Further, in the step (1), the molar ratio of choline chloride to nickel chloride in the choline chloride-nickel chloride ionic liquid is 1: 2.

Further, in the step (2), the distance between the soluble anode and the cathode is 2.5 cm.

Further, in the step (3), the constant current density is 10-15mA/cm²。

Further, in the step (3), the electrodeposition temperature is 85 to 95 ℃.

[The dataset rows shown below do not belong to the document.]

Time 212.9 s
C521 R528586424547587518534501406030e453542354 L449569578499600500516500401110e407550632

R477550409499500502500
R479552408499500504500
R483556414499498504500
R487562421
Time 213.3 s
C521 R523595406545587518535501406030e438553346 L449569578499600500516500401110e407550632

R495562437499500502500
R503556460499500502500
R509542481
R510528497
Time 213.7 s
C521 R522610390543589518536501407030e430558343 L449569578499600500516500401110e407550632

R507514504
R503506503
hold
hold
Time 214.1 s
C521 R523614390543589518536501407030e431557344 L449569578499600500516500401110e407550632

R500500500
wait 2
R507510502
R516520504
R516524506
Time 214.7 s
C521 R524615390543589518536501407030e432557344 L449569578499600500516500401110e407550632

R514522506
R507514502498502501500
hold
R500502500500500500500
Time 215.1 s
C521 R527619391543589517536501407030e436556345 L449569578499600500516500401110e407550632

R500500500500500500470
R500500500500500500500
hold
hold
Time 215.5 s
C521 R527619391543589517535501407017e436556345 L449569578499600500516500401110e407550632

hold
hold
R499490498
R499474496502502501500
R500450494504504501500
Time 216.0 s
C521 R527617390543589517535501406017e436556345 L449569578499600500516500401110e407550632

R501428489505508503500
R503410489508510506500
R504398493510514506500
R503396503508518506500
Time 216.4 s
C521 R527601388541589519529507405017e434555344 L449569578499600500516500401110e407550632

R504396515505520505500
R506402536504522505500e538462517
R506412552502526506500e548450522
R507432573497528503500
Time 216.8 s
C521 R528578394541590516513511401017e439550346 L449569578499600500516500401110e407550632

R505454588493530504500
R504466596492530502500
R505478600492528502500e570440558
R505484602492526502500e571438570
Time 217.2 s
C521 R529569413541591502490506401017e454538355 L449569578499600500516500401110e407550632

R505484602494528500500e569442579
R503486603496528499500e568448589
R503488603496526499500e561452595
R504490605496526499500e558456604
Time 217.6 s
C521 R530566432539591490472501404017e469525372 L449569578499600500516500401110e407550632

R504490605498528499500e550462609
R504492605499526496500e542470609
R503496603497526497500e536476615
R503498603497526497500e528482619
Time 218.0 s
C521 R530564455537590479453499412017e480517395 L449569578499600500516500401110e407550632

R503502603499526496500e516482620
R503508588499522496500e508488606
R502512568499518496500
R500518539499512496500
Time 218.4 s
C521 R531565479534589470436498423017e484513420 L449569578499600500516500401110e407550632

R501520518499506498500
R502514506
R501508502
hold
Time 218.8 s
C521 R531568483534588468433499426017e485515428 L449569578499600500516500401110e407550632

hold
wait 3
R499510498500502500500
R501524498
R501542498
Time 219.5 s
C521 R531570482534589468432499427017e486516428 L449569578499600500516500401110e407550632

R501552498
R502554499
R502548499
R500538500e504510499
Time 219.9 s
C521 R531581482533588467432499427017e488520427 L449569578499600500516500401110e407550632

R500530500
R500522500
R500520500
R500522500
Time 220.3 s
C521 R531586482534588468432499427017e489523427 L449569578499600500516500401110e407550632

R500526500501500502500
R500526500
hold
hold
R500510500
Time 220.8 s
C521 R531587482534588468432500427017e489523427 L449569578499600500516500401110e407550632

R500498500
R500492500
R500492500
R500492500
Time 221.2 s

Further, the electrodeposition time is 60 to 90 minutes.

Example 1:

1) the mol ratio of choline chloride to nickel chloride in the ionic liquid is 1:2, the choline chloride and the nickel chloride are uniformly mixed according to a certain proportion, then the mixture is heated to 75 ℃, the temperature is kept constant until the two solids are completely dissolved, and the generated transparent viscous liquid is the choline chloride-nickel chloride ionic liquid;

2) putting a nickel sheet as a soluble anode and a copper block as a cathode into the ions heated to 85 ℃ for constant current electrodeposition for 60 minutes, wherein the distance between the anode and the cathode is 2.5cm, and the current density is 10mA/cm²；

3) After electrodeposition, taking out the sample, ultrasonically cleaning the sample by using deionized water, and finally blowing the sample at low temperature by using a blower;

XRD analysis pattern of the resulting coating referring to fig. 2, it can be seen that the coating on the copper substrate is a nickel plating.

Example 2:

1) the mol ratio of choline chloride to nickel chloride in the ionic liquid is 1:2, the choline chloride and the nickel chloride are uniformly mixed according to a certain proportion, then the mixture is heated to 75 ℃, the temperature is kept constant until the two solids are completely dissolved, and the generated transparent viscous liquid is the choline chloride-nickel chloride ionic liquid;

2) putting a nickel sheet as a soluble anode and a copper block as a cathode into the ions heated to 90 ℃ for 75 minutes of constant current electrodeposition, wherein the distance between the anode and the cathode is 2.5cm, and the current density is 12mA/cm²；

3) After electrodeposition, taking out the sample, ultrasonically cleaning the sample by using deionized water, and finally drying the sample at low temperature by using a blower;

EDS map of the resulting coating referring to fig. 3, it can be seen that the coating on the copper substrate is a nickel plating.

Example 3:

1) the mol ratio of choline chloride to nickel chloride in the ionic liquid is 1:2, the choline chloride and the nickel chloride are uniformly mixed according to a certain proportion, then the mixture is heated to 75 ℃, the temperature is kept constant until the two solids are completely dissolved, and the generated transparent viscous liquid is the choline chloride-nickel chloride ionic liquid;

2) putting a nickel sheet as a soluble anode and a copper block as a cathode into the ions heated to 95 ℃ for constant current electrodeposition for 90 minutes, wherein the distance between the anode and the cathode is 2.5cm, and the current density is 15mA/cm²；

3) After electrodeposition, taking out the sample, ultrasonically cleaning the sample by using deionized water, and finally drying the sample at low temperature by using a blower; surface energy spectrum analysis of the resulting coating referring to fig. 4, it can be seen that the coating on the copper substrate is a nickel coating.